Preparation of the fibres

The material to be used for making paper is first converted into pulp, a concentrated mixture of fibres suspended in liquid. The source of fibre is often natural (softwood, hardwood, etc.) or recycled (old corrugated boxes, newsprint, mixed office waste, etc.).

When natural materials are used to make paper, it is essential to break down the lignin inside of the cell walls. This may be done mechanically or the lignin can be removed completely by a chemical process. These processes are not needed when breaking down recycled fibres.

Pulp that has been broken down mechanically is often known as "groundwood pulp". The mechanical process to break down the wood chips into fibers uses no chemicals. Since the lignin is retained in mechanical pulp, there is a relatively high yield (90-98%) However, since the lignin is retained in pulp, paper made from this grade will tend to yellow when exposed to air and light. Because of this, mechanical pulp is most often used for newspapers and other non-permanent goods.

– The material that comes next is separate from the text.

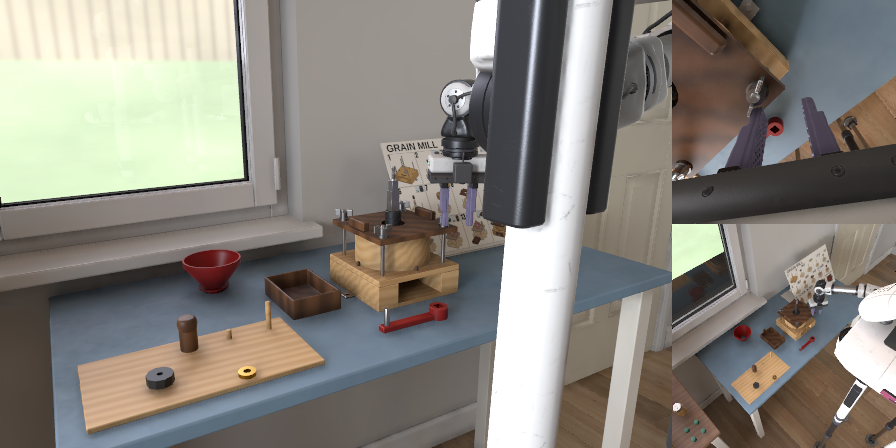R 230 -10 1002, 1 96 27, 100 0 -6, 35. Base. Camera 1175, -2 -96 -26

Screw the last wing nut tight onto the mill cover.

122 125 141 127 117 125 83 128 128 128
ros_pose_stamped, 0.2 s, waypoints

Pulp that is broken down chemically is known as "chemical pulp" The main purpose of a chemical pulping process is to break down the chemical structure of lignin and render is soluable in a liquid (most often water) so it may be washed from the remaining fibers. Removing the lignin from the wood chips also serves to break apart the chips into fibers that compose the pulp.

Recycled fibres do not need to be pulped in the conventional sense. These fibres have already been treated once, so instead they need a more gentle process to break the fibers apart while preserving their integrity.

Once the fibres have been extracted, they may also be bleached, dyed, or have additional ingredients added to alter the appearance of the final product. The addition of Kaolin (or calcium carbonate) for example results in the glossy papers typically used for magazines.

Sheet formation

The pulp mixture is then further diluted with water resulting in a very thin slurry. This dilute slurry is drained through a fine-mesh moving screen to form a fibrous web. A watermark may be impressed into the paper at this stage of the process. This moving web is pressed and dried into a continuous sheet of paper.

In the case of the mould process, a quantity of the pulp is placed into a form, with a wire-mesh base (or other draining device), so that the fibers are left coated on the mesh and excess water can drain away. At this time, pressure may be applied to remove more water through a squeezing action. The paper may then be removed from the mould, wet or dry, and go on to further processing.

Most mass-produced paper is made using a continuous (Fourdrinier) process to form a reel or web. When dried, this continuous web may be cut into rectangular sheets by slitting the web vertically and then cutting it horizontally to the desired length. Standard sheet sizes are prescribed by governing bodies such as the International Organization for Standardization (ISO).

Drying

After the paper web is produced, the water must be removed from it in order to create a usable products. This is accomplished through pressing and drying. The methods of doing so vary between the different processes used to make paper, but the concepts remain the same.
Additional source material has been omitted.